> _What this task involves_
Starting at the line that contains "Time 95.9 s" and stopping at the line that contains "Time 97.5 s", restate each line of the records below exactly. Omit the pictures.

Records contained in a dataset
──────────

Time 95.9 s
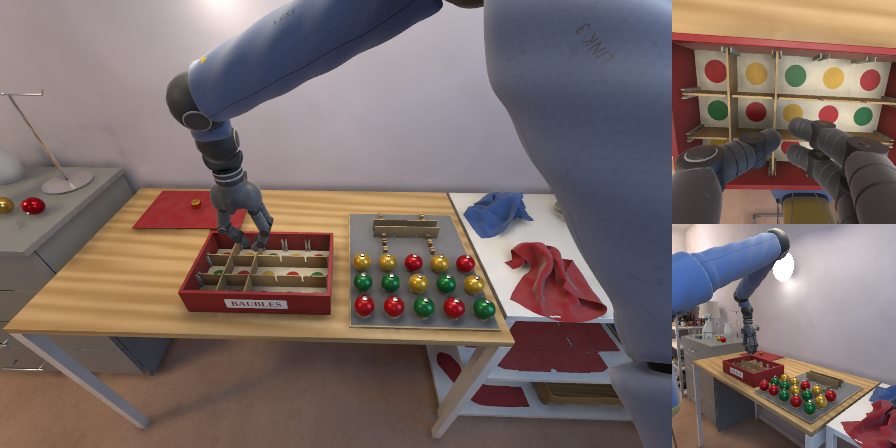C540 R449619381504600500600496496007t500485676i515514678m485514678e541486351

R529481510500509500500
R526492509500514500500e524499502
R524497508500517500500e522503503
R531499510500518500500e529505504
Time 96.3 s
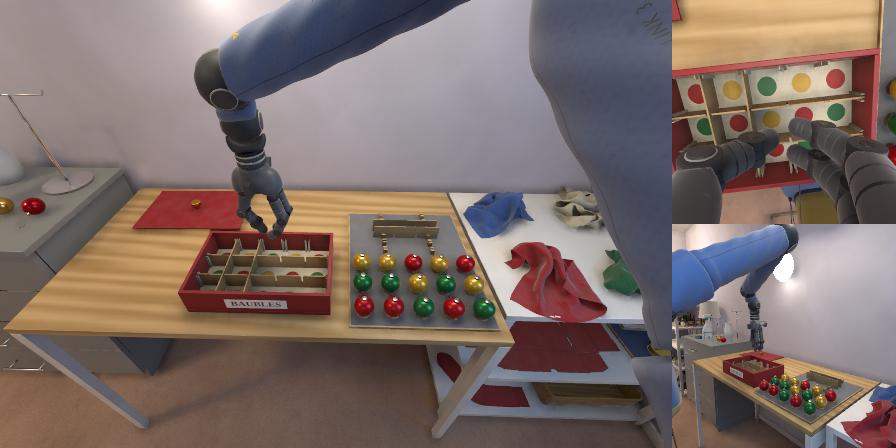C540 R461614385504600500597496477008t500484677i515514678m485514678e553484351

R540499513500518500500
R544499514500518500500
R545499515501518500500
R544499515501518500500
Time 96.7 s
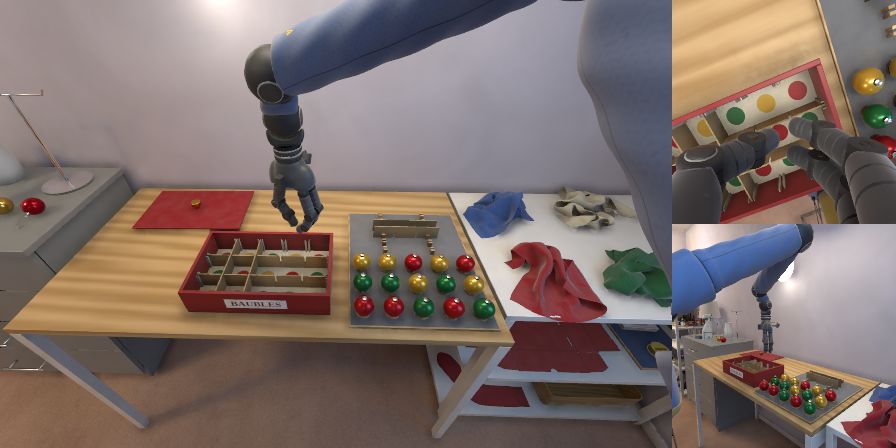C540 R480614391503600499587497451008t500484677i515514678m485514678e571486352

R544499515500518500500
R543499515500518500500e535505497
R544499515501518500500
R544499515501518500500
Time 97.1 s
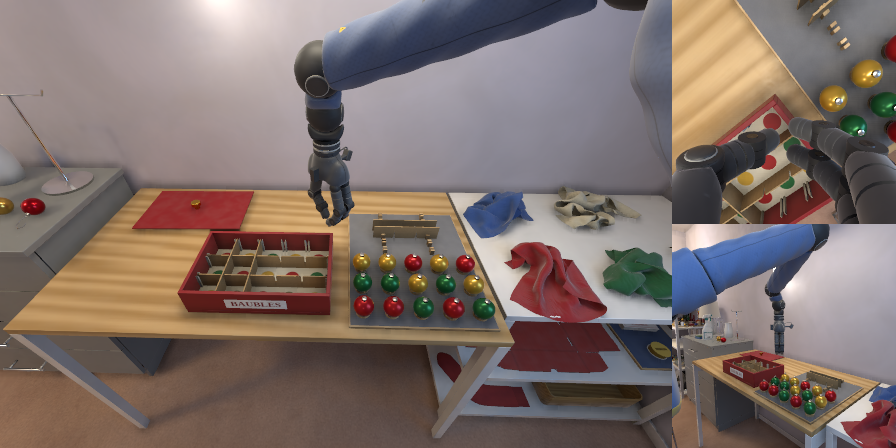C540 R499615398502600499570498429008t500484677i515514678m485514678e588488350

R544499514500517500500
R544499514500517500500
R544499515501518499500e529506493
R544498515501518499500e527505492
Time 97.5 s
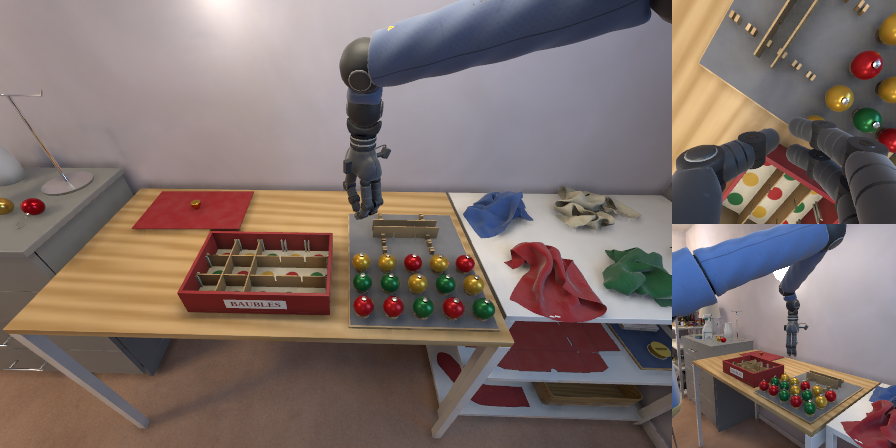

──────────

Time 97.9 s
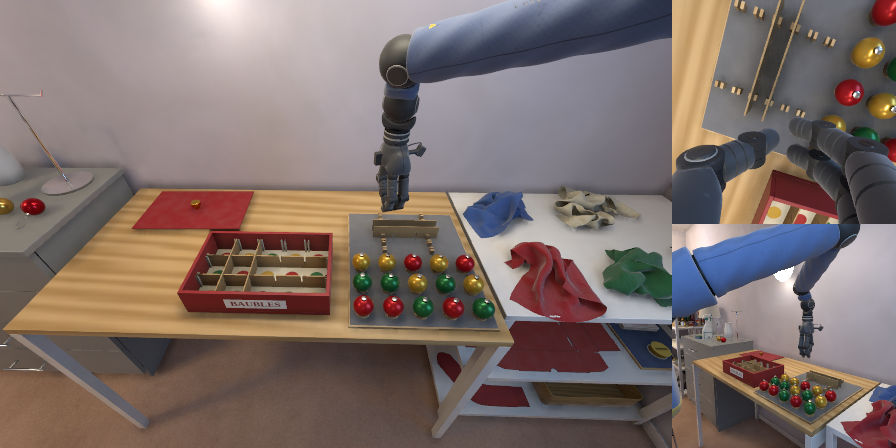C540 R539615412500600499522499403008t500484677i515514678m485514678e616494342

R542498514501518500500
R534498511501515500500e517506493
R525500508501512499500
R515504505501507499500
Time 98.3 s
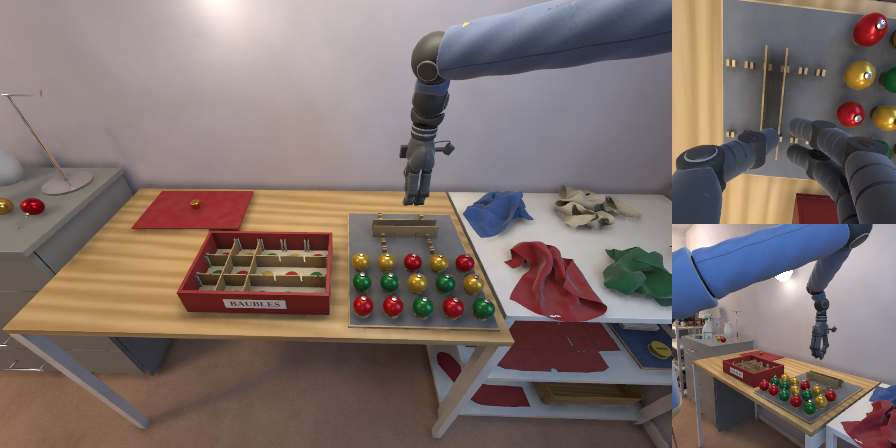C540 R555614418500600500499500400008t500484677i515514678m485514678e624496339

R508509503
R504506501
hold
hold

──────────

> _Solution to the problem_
Time 95.9 s
C540 R449619381504600500600496496007t500485676i515514678m485514678e541486351

R529481510500509500500
R526492509500514500500e524499502
R524497508500517500500e522503503
R531499510500518500500e529505504
Time 96.3 s
C540 R461614385504600500597496477008t500484677i515514678m485514678e553484351

R540499513500518500500
R544499514500518500500
R545499515501518500500
R544499515501518500500
Time 96.7 s
C540 R480614391503600499587497451008t500484677i515514678m485514678e571486352

R544499515500518500500
R543499515500518500500e535505497
R544499515501518500500
R544499515501518500500
Time 97.1 s
C540 R499615398502600499570498429008t500484677i515514678m485514678e588488350

R544499514500517500500
R544499514500517500500
R544499515501518499500e529506493
R544498515501518499500e527505492
Time 97.5 s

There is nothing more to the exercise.